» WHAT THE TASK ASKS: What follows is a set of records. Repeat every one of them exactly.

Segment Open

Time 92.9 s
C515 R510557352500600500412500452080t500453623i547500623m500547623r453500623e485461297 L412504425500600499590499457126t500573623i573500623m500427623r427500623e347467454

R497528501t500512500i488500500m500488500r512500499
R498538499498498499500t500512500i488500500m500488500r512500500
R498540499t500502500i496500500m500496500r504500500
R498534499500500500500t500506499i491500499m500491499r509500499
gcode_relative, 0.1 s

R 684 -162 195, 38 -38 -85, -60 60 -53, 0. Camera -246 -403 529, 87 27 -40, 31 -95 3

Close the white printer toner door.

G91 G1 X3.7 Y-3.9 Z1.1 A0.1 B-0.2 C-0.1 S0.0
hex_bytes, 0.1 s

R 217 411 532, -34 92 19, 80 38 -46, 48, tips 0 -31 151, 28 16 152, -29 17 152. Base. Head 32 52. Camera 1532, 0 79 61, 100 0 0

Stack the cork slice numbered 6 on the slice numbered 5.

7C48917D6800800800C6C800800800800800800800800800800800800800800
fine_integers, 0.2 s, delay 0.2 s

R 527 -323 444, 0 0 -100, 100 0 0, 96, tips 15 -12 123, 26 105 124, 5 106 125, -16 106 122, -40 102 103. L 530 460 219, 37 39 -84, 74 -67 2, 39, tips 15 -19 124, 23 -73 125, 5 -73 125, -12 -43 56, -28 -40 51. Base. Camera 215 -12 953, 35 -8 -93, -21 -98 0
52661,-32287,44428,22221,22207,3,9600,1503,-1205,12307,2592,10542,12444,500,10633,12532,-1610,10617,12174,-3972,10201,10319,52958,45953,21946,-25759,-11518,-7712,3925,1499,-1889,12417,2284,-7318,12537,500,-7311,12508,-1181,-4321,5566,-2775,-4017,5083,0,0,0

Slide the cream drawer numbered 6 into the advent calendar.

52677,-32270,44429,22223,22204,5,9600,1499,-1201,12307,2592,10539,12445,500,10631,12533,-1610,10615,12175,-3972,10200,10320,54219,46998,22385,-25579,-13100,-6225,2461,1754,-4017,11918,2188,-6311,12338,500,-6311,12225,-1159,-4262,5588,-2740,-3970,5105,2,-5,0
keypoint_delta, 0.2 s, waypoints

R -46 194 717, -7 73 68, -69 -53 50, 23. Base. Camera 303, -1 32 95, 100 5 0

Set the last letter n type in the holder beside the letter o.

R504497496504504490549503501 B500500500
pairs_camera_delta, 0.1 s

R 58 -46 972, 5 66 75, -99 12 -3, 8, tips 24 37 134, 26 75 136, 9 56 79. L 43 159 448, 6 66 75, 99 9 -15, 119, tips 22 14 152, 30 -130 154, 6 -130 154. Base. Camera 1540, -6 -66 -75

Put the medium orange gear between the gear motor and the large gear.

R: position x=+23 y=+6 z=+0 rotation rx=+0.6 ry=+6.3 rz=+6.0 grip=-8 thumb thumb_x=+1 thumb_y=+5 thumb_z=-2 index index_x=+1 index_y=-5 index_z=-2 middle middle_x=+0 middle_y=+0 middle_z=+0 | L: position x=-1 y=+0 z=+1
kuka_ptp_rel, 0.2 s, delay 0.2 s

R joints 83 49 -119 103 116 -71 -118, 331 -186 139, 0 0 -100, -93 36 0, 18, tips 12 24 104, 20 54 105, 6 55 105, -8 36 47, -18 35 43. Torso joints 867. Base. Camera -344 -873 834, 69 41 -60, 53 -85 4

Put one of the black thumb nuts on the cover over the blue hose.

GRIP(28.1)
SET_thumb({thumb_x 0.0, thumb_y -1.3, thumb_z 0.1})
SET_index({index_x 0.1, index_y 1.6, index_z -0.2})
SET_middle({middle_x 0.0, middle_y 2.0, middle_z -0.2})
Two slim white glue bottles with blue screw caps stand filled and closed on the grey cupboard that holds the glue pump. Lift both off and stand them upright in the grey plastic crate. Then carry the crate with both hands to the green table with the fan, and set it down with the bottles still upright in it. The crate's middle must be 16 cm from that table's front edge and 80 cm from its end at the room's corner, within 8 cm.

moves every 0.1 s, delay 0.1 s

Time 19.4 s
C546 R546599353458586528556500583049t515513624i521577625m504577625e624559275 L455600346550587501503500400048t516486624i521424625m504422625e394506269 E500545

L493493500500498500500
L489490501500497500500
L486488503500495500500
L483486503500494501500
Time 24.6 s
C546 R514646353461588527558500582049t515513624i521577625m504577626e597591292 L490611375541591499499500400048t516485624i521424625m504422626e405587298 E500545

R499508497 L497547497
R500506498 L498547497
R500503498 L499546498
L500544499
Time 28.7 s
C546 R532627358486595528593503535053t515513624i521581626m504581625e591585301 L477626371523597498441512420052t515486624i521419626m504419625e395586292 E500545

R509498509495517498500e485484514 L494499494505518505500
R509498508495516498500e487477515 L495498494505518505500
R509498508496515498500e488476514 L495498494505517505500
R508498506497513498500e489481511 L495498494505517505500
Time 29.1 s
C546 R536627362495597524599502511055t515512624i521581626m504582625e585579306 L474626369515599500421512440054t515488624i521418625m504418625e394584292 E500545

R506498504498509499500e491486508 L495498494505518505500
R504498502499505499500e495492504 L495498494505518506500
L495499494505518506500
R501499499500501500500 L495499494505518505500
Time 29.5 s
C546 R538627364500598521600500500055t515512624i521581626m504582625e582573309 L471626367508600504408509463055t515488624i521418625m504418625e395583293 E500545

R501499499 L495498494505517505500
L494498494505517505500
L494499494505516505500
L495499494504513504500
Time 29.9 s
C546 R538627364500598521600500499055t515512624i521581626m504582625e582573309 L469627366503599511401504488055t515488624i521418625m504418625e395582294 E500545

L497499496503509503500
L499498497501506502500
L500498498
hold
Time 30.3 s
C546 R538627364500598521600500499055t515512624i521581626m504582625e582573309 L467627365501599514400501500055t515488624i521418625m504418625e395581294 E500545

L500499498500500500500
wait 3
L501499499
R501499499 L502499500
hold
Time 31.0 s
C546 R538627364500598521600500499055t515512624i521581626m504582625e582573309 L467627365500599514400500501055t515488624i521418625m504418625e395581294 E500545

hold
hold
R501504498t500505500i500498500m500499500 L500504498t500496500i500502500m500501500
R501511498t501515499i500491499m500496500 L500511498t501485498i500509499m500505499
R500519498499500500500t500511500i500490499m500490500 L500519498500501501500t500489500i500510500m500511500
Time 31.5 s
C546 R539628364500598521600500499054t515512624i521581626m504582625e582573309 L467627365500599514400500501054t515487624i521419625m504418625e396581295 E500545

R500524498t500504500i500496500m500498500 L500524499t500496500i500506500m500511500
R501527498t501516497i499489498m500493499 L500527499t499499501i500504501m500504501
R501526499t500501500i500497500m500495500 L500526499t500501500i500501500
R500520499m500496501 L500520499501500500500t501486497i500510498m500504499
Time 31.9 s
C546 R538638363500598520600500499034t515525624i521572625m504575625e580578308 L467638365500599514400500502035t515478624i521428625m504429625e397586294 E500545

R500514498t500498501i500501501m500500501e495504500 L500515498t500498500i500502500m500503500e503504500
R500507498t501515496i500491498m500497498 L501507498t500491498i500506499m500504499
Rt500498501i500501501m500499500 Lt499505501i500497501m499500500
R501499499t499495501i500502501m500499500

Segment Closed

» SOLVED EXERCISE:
Time 92.9 s
C515 R510557352500600500412500452080t500453623i547500623m500547623r453500623e485461297 L412504425500600499590499457126t500573623i573500623m500427623r427500623e347467454

R497528501t500512500i488500500m500488500r512500499
R498538499498498499500t500512500i488500500m500488500r512500500
R498540499t500502500i496500500m500496500r504500500
R498534499500500500500t500506499i491500499m500491499r509500499
gcode_relative, 0.1 s

R 684 -162 195, 38 -38 -85, -60 60 -53, 0. Camera -246 -403 529, 87 27 -40, 31 -95 3

Close the white printer toner door.

G91 G1 X3.7 Y-3.9 Z1.1 A0.1 B-0.2 C-0.1 S0.0
hex_bytes, 0.1 s

R 217 411 532, -34 92 19, 80 38 -46, 48, tips 0 -31 151, 28 16 152, -29 17 152. Base. Head 32 52. Camera 1532, 0 79 61, 100 0 0

Stack the cork slice numbered 6 on the slice numbered 5.

7C48917D6800800800C6C800800800800800800800800800800800800800800
fine_integers, 0.2 s, delay 0.2 s

R 527 -323 444, 0 0 -100, 100 0 0, 96, tips 15 -12 123, 26 105 124, 5 106 125, -16 106 122, -40 102 103. L 530 460 219, 37 39 -84, 74 -67 2, 39, tips 15 -19 124, 23 -73 125, 5 -73 125, -12 -43 56, -28 -40 51. Base. Camera 215 -12 953, 35 -8 -93, -21 -98 0
52661,-32287,44428,22221,22207,3,9600,1503,-1205,12307,2592,10542,12444,500,10633,12532,-1610,10617,12174,-3972,10201,10319,52958,45953,21946,-25759,-11518,-7712,3925,1499,-1889,12417,2284,-7318,12537,500,-7311,12508,-1181,-4321,5566,-2775,-4017,5083,0,0,0

Slide the cream drawer numbered 6 into the advent calendar.

52677,-32270,44429,22223,22204,5,9600,1499,-1201,12307,2592,10539,12445,500,10631,12533,-1610,10615,12175,-3972,10200,10320,54219,46998,22385,-25579,-13100,-6225,2461,1754,-4017,11918,2188,-6311,12338,500,-6311,12225,-1159,-4262,5588,-2740,-3970,5105,2,-5,0
keypoint_delta, 0.2 s, waypoints

R -46 194 717, -7 73 68, -69 -53 50, 23. Base. Camera 303, -1 32 95, 100 5 0

Set the last letter n type in the holder beside the letter o.

R504497496504504490549503501 B500500500
pairs_camera_delta, 0.1 s

R 58 -46 972, 5 66 75, -99 12 -3, 8, tips 24 37 134, 26 75 136, 9 56 79. L 43 159 448, 6 66 75, 99 9 -15, 119, tips 22 14 152, 30 -130 154, 6 -130 154. Base. Camera 1540, -6 -66 -75

Put the medium orange gear between the gear motor and the large gear.

R: position x=+23 y=+6 z=+0 rotation rx=+0.6 ry=+6.3 rz=+6.0 grip=-8 thumb thumb_x=+1 thumb_y=+5 thumb_z=-2 index index_x=+1 index_y=-5 index_z=-2 middle middle_x=+0 middle_y=+0 middle_z=+0 | L: position x=-1 y=+0 z=+1
kuka_ptp_rel, 0.2 s, delay 0.2 s

R joints 83 49 -119 103 116 -71 -118, 331 -186 139, 0 0 -100, -93 36 0, 18, tips 12 24 104, 20 54 105, 6 55 105, -8 36 47, -18 35 43. Torso joints 867. Base. Camera -344 -873 834, 69 41 -60, 53 -85 4

Put one of the black thumb nuts on the cover over the blue hose.

GRIP(28.1)
SET_thumb({thumb_x 0.0, thumb_y -1.3, thumb_z 0.1})
SET_index({index_x 0.1, index_y 1.6, index_z -0.2})
SET_middle({middle_x 0.0, middle_y 2.0, middle_z -0.2})
Two slim white glue bottles with blue screw caps stand filled and closed on the grey cupboard that holds the glue pump. Lift both off and stand them upright in the grey plastic crate. Then carry the crate with both hands to the green table with the fan, and set it down with the bottles still upright in it. The crate's middle must be 16 cm from that table's front edge and 80 cm from its end at the room's corner, within 8 cm.

moves every 0.1 s, delay 0.1 s

Time 19.4 s
C546 R546599353458586528556500583049t515513624i521577625m504577625e624559275 L455600346550587501503500400048t516486624i521424625m504422625e394506269 E500545

L493493500500498500500
L489490501500497500500
L486488503500495500500
L483486503500494501500
Time 24.6 s
C546 R514646353461588527558500582049t515513624i521577625m504577626e597591292 L490611375541591499499500400048t516485624i521424625m504422626e405587298 E500545

R499508497 L497547497
R500506498 L498547497
R500503498 L499546498
L500544499
Time 28.7 s
C546 R532627358486595528593503535053t515513624i521581626m504581625e591585301 L477626371523597498441512420052t515486624i521419626m504419625e395586292 E500545

R509498509495517498500e485484514 L494499494505518505500
R509498508495516498500e487477515 L495498494505518505500
R509498508496515498500e488476514 L495498494505517505500
R508498506497513498500e489481511 L495498494505517505500
Time 29.1 s
C546 R536627362495597524599502511055t515512624i521581626m504582625e585579306 L474626369515599500421512440054t515488624i521418625m504418625e394584292 E500545

R506498504498509499500e491486508 L495498494505518505500
R504498502499505499500e495492504 L495498494505518506500
L495499494505518506500
R501499499500501500500 L495499494505518505500
Time 29.5 s
C546 R538627364500598521600500500055t515512624i521581626m504582625e582573309 L471626367508600504408509463055t515488624i521418625m504418625e395583293 E500545

R501499499 L495498494505517505500
L494498494505517505500
L494499494505516505500
L495499494504513504500
Time 29.9 s
C546 R538627364500598521600500499055t515512624i521581626m504582625e582573309 L469627366503599511401504488055t515488624i521418625m504418625e395582294 E500545

L497499496503509503500
L499498497501506502500
L500498498
hold
Time 30.3 s
C546 R538627364500598521600500499055t515512624i521581626m504582625e582573309 L467627365501599514400501500055t515488624i521418625m504418625e395581294 E500545

L500499498500500500500
wait 3
L501499499
R501499499 L502499500
hold
Time 31.0 s
C546 R538627364500598521600500499055t515512624i521581626m504582625e582573309 L467627365500599514400500501055t515488624i521418625m504418625e395581294 E500545

hold
hold
R501504498t500505500i500498500m500499500 L500504498t500496500i500502500m500501500
R501511498t501515499i500491499m500496500 L500511498t501485498i500509499m500505499
R500519498499500500500t500511500i500490499m500490500 L500519498500501501500t500489500i500510500m500511500
Time 31.5 s
C546 R539628364500598521600500499054t515512624i521581626m504582625e582573309 L467627365500599514400500501054t515487624i521419625m504418625e396581295 E500545

R500524498t500504500i500496500m500498500 L500524499t500496500i500506500m500511500
R501527498t501516497i499489498m500493499 L500527499t499499501i500504501m500504501
R501526499t500501500i500497500m500495500 L500526499t500501500i500501500
R500520499m500496501 L500520499501500500500t501486497i500510498m500504499
Time 31.9 s
C546 R538638363500598520600500499034t515525624i521572625m504575625e580578308 L467638365500599514400500502035t515478624i521428625m504429625e397586294 E500545

R500514498t500498501i500501501m500500501e495504500 L500515498t500498500i500502500m500503500e503504500
R500507498t501515496i500491498m500497498 L501507498t500491498i500506499m500504499
Rt500498501i500501501m500499500 Lt499505501i500497501m499500500
R501499499t499495501i500502501m500499500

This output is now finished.